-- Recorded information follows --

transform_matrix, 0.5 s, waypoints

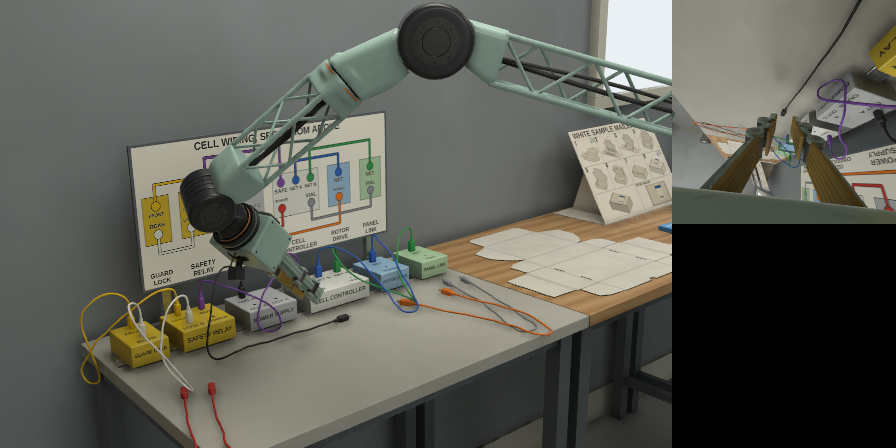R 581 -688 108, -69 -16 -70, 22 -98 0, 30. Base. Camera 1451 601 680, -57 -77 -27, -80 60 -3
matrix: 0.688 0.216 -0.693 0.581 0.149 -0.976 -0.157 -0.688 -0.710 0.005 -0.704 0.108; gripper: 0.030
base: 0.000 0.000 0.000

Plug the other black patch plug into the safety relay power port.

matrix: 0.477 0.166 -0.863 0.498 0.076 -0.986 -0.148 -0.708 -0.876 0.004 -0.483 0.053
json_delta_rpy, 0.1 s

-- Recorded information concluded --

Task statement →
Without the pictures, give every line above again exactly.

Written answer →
transform_matrix, 0.5 s, waypoints

R 581 -688 108, -69 -16 -70, 22 -98 0, 30. Base. Camera 1451 601 680, -57 -77 -27, -80 60 -3
matrix: 0.688 0.216 -0.693 0.581 0.149 -0.976 -0.157 -0.688 -0.710 0.005 -0.704 0.108; gripper: 0.030
base: 0.000 0.000 0.000

Plug the other black patch plug into the safety relay power port.

matrix: 0.477 0.166 -0.863 0.498 0.076 -0.986 -0.148 -0.708 -0.876 0.004 -0.483 0.053
json_delta_rpy, 0.1 s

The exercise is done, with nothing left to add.